Get a life people … It’s us vs. them.
Ben Hogarth says
Here is how this plays out:
1. State law enforcement will keep the investigation “open” well into 2026 election when the conclusions of the investigation will have little political import. This will be to ensure the public records relating to the exchanging of monies and correspondence cannot be viewed by the public and press. A sham investigation, in other words.
2. State law makers (legislature) will leverage their knowledge about the Governor to keep him the lamest of “ducks” and extort every political desire out of the Governor while he is being “investigated.”
3. No charges will ever be brought because neither state nor federal attorneys general will have any interest in pursuing a FL Governor to whom they have allegiance.
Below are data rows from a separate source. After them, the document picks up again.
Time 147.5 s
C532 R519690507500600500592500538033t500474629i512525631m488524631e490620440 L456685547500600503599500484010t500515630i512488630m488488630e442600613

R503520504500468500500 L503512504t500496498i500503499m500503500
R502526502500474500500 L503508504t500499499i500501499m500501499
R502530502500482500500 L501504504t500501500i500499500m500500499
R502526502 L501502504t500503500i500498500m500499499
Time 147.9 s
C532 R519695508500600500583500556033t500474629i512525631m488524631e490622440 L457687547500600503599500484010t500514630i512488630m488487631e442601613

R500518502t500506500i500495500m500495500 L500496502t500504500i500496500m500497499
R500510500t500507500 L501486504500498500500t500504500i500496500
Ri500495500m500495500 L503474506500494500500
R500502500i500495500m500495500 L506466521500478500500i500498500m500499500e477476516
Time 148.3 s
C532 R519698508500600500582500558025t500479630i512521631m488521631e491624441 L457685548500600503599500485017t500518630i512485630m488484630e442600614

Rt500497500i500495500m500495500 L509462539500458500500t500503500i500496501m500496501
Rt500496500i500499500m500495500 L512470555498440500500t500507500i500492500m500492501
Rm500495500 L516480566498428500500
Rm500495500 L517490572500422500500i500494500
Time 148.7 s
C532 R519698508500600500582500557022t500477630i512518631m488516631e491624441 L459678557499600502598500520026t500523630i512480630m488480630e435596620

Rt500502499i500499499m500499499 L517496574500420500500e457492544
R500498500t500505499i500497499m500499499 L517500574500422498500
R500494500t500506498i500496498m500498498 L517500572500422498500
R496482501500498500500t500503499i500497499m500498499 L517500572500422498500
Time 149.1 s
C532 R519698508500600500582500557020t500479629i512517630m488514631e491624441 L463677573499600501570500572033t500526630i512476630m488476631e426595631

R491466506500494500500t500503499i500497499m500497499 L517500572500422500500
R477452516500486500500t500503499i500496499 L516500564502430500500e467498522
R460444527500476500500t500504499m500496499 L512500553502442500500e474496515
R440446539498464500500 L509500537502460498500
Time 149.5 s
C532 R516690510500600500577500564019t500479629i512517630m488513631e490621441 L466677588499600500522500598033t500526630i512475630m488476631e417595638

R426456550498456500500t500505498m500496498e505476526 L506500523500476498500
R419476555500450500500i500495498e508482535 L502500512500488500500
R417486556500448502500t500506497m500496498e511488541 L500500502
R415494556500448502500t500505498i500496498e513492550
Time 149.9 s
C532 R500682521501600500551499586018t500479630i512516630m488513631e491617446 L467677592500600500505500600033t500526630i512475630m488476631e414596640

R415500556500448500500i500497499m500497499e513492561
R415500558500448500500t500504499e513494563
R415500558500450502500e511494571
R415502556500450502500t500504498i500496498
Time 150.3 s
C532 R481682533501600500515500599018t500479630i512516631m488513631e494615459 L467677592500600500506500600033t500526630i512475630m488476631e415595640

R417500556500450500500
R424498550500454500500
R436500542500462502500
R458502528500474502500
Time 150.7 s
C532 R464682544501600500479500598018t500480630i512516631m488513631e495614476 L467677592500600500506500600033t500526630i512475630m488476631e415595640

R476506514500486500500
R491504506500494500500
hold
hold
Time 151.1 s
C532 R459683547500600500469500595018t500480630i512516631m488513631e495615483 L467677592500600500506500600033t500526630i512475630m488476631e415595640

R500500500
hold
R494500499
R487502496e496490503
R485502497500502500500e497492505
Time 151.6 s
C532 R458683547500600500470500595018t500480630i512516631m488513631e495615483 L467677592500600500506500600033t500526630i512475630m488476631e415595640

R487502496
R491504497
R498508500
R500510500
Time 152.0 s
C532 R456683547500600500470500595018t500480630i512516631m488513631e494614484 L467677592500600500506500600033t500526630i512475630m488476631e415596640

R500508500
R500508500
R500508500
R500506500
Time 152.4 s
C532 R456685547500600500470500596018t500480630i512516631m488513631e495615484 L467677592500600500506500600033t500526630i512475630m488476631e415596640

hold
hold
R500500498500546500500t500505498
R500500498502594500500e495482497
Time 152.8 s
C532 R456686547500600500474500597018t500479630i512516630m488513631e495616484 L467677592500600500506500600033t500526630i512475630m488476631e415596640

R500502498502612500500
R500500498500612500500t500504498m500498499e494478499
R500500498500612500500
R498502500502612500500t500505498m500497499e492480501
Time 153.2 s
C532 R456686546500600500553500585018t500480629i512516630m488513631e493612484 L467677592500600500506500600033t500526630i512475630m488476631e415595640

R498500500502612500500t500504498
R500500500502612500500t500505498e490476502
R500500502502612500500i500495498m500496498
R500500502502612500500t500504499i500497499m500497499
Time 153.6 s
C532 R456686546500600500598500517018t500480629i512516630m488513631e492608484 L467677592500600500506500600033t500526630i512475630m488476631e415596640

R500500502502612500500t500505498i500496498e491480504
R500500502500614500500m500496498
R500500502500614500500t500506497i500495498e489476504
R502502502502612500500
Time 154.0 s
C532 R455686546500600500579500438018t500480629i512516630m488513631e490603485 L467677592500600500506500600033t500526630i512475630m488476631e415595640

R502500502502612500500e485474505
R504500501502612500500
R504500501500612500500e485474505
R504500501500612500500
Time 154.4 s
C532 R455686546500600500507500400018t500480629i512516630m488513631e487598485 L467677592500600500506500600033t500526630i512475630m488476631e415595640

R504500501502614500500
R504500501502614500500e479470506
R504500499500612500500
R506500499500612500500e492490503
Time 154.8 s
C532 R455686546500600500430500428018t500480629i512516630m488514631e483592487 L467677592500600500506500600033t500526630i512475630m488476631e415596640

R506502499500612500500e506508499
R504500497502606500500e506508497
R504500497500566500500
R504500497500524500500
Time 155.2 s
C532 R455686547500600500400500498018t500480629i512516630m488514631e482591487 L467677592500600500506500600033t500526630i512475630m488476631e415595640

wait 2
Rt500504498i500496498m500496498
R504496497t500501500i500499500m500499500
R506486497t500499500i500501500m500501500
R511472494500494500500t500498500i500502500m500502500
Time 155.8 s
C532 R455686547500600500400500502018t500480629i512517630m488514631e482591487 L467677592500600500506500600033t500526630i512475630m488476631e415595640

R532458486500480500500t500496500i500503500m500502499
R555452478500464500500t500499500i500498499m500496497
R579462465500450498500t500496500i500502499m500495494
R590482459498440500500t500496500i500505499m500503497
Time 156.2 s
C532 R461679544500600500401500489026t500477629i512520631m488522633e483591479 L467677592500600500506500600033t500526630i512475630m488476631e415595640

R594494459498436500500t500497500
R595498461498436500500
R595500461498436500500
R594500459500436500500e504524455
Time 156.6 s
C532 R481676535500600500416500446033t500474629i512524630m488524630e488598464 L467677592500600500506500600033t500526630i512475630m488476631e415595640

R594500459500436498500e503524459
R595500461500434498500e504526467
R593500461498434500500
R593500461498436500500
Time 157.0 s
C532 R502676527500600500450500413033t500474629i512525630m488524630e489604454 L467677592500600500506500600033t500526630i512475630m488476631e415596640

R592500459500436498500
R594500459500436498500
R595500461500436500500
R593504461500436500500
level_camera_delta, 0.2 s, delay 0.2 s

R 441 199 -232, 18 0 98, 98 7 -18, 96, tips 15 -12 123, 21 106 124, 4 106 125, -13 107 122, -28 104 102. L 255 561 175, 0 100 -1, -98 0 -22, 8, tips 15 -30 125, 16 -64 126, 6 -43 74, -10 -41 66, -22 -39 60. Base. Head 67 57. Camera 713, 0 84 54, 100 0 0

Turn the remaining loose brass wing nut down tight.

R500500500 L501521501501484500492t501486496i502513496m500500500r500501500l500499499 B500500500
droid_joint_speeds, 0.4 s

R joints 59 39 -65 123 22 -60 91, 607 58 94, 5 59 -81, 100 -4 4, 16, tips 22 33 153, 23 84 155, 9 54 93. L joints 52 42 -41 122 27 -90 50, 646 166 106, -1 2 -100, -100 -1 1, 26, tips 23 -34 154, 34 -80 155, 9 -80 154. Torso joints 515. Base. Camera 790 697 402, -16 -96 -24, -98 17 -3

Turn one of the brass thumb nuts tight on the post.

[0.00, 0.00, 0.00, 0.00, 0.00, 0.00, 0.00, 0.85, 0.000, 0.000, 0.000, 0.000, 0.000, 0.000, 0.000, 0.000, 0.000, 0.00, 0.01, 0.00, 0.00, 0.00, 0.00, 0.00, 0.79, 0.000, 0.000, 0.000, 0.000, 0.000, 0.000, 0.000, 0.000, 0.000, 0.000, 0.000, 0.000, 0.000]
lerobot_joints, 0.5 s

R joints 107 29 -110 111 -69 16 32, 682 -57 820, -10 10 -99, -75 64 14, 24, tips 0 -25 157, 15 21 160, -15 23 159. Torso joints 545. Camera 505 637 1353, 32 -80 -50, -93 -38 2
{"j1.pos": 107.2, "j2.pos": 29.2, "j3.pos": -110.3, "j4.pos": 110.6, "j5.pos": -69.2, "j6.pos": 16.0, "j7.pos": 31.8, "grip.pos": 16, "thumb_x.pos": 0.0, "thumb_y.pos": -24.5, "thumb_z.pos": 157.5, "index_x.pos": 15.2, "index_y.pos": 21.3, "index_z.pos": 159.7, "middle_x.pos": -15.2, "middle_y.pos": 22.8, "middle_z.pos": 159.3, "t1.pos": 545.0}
The system is broken. $10 million (or more) of taxpayer monies were used to subject taxpaying voters to adverts for political gain of one party and issue position over others with respect to Amendment 3 (Marijuana) last year. Those monies appear to have been laundered, unbeknownst to the state legislature and public, to two not-for-profit but politically active organizations for these purposes. Amendment 3 was polling at ~63% approval a month before the November 2024 election. It dropped nearly 10 percentage points in final ballot results following a month-long tv advertisement misinformation campaign initiated (I assume) by the organizations in question. So taxpayer monies were potentially not just used to convince taxpayers to vote a specific way (illegal), but also to lie and deceive them about the ballot in question. The system is irreversibly broken.
Joseph says
Sounds like it was swept under the carpet in hopes no one would see it. Wouldn’t you think that the Governor of Florida knew the laws of his own state.
Shame on him says
This returned money should have gone directly into the State Treasury and used to fund taxpayer initiatives and not diverted to a pet charity of the Governor (or his wife’s), so he used taxpayer’s money to fight a Constitutional Amendment that he strongly opposed. Just another case of the Governor using taxpayer money like his own personal slush fund.
Robjr says
How much of that money stuck to Casey DeSantis’ fingers?